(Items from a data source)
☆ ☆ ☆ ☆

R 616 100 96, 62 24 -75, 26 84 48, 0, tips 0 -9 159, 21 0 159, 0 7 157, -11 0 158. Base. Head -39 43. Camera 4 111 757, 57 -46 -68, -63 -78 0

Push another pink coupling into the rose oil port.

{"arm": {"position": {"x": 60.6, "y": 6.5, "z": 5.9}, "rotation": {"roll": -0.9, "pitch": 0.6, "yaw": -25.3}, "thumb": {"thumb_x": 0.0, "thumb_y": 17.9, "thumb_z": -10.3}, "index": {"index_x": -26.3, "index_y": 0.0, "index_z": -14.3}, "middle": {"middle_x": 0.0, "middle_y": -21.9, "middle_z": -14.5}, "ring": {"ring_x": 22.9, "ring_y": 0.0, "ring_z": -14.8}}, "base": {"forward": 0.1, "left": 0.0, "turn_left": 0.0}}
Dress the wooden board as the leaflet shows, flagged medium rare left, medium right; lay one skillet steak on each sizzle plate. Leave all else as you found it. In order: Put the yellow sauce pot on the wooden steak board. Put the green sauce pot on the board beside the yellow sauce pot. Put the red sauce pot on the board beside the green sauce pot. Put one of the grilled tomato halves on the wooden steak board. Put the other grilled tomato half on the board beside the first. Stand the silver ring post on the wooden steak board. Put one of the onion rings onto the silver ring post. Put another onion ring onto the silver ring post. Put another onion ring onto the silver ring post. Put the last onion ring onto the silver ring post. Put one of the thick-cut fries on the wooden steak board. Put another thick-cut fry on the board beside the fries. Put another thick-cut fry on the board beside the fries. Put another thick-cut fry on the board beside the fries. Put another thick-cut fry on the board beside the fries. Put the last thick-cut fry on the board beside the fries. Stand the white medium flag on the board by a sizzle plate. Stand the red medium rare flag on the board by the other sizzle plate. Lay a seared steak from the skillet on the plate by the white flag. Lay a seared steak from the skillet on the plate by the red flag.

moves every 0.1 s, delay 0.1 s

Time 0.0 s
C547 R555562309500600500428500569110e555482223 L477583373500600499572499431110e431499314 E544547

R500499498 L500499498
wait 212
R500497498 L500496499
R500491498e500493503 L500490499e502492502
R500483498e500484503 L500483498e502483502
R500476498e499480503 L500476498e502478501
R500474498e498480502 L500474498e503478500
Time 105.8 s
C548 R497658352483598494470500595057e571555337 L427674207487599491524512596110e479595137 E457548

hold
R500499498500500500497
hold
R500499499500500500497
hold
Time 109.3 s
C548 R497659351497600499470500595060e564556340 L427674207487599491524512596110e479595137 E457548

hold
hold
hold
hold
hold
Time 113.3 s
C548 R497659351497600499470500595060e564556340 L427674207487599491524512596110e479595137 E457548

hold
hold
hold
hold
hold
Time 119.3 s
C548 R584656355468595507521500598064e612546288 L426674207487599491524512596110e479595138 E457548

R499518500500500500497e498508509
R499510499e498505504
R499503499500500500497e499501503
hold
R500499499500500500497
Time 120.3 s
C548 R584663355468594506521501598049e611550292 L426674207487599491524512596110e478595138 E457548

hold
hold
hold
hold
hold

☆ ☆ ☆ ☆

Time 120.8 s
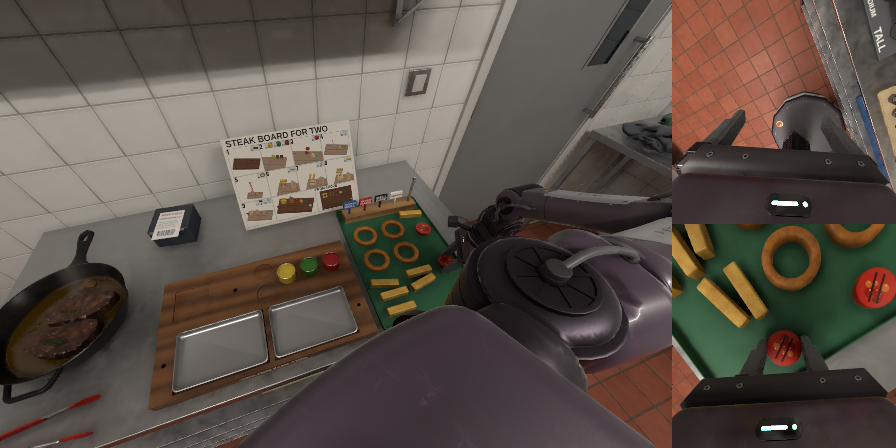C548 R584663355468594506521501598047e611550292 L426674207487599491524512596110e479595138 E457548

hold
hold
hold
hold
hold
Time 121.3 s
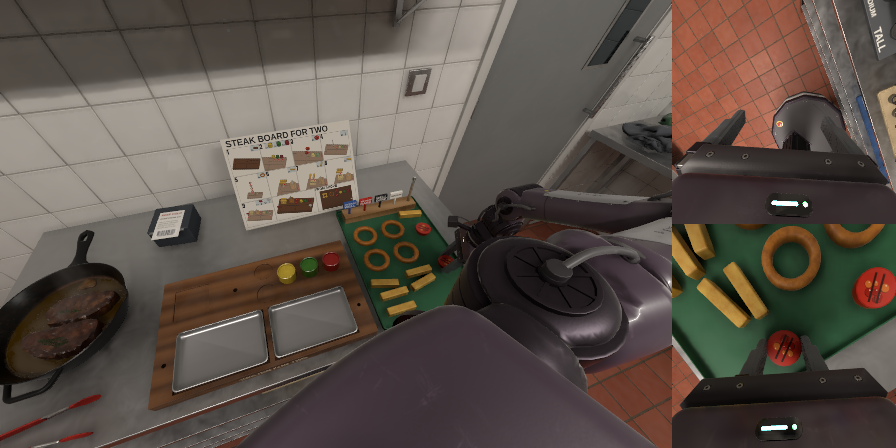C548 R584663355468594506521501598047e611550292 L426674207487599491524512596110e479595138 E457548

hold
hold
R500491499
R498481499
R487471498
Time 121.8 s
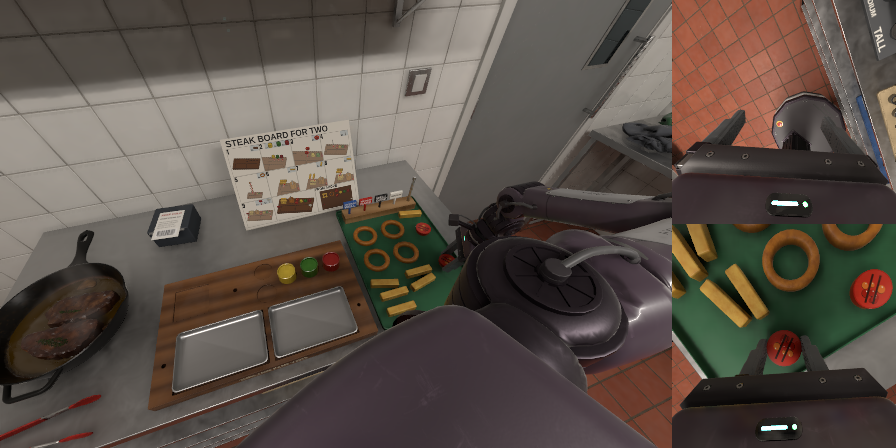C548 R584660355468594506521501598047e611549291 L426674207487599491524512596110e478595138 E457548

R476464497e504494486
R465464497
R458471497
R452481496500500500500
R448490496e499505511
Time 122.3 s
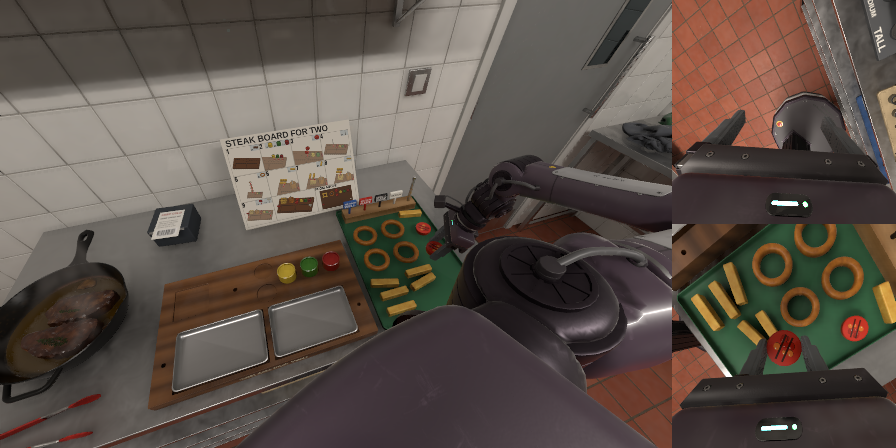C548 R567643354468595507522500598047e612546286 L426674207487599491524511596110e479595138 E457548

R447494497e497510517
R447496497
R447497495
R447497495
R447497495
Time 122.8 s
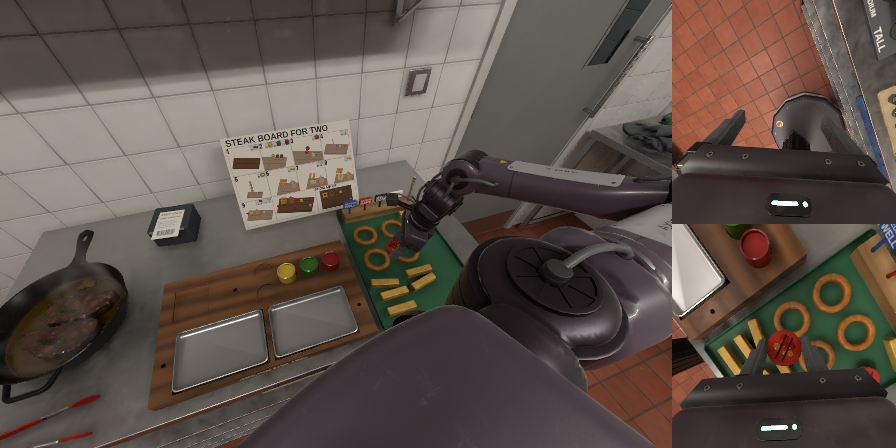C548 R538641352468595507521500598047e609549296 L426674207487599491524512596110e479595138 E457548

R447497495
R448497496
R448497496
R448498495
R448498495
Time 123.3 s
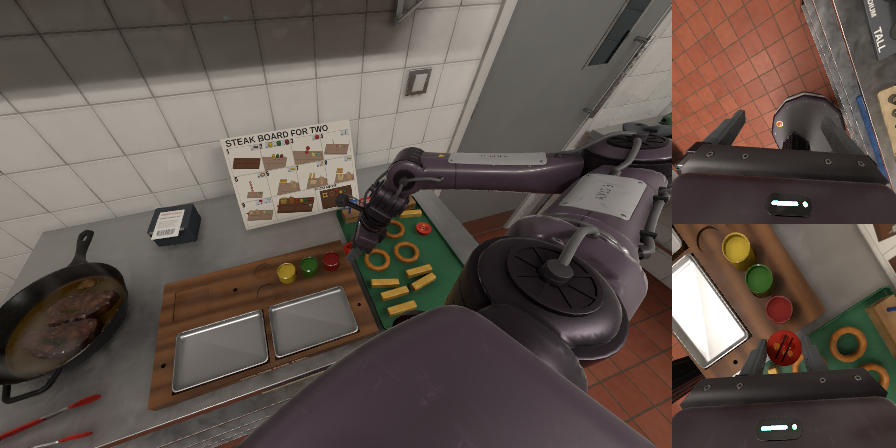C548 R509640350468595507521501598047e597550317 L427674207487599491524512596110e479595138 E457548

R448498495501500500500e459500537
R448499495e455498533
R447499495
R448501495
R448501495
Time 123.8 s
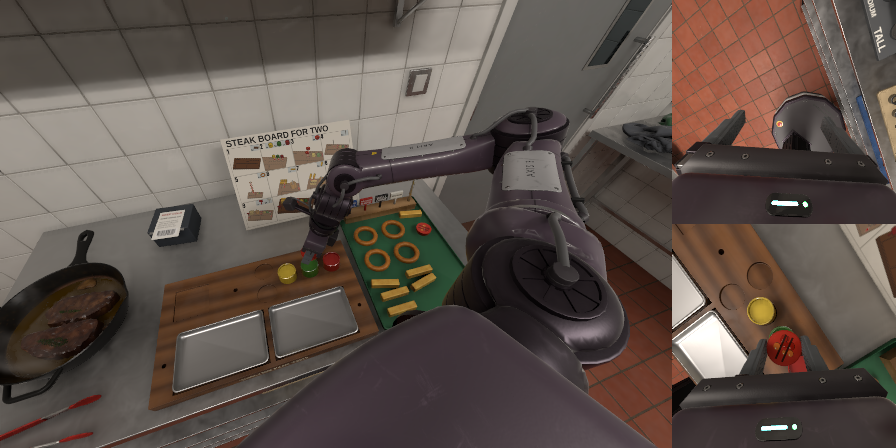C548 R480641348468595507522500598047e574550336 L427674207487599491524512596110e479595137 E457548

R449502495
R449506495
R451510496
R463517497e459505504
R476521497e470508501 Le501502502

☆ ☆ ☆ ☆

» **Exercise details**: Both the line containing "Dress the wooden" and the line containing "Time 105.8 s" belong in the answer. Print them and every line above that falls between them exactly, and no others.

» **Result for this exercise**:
Dress the wooden board as the leaflet shows, flagged medium rare left, medium right; lay one skillet steak on each sizzle plate. Leave all else as you found it. In order: Put the yellow sauce pot on the wooden steak board. Put the green sauce pot on the board beside the yellow sauce pot. Put the red sauce pot on the board beside the green sauce pot. Put one of the grilled tomato halves on the wooden steak board. Put the other grilled tomato half on the board beside the first. Stand the silver ring post on the wooden steak board. Put one of the onion rings onto the silver ring post. Put another onion ring onto the silver ring post. Put another onion ring onto the silver ring post. Put the last onion ring onto the silver ring post. Put one of the thick-cut fries on the wooden steak board. Put another thick-cut fry on the board beside the fries. Put another thick-cut fry on the board beside the fries. Put another thick-cut fry on the board beside the fries. Put another thick-cut fry on the board beside the fries. Put the last thick-cut fry on the board beside the fries. Stand the white medium flag on the board by a sizzle plate. Stand the red medium rare flag on the board by the other sizzle plate. Lay a seared steak from the skillet on the plate by the white flag. Lay a seared steak from the skillet on the plate by the red flag.

moves every 0.1 s, delay 0.1 s

Time 0.0 s
C547 R555562309500600500428500569110e555482223 L477583373500600499572499431110e431499314 E544547

R500499498 L500499498
wait 212
R500497498 L500496499
R500491498e500493503 L500490499e502492502
R500483498e500484503 L500483498e502483502
R500476498e499480503 L500476498e502478501
R500474498e498480502 L500474498e503478500
Time 105.8 s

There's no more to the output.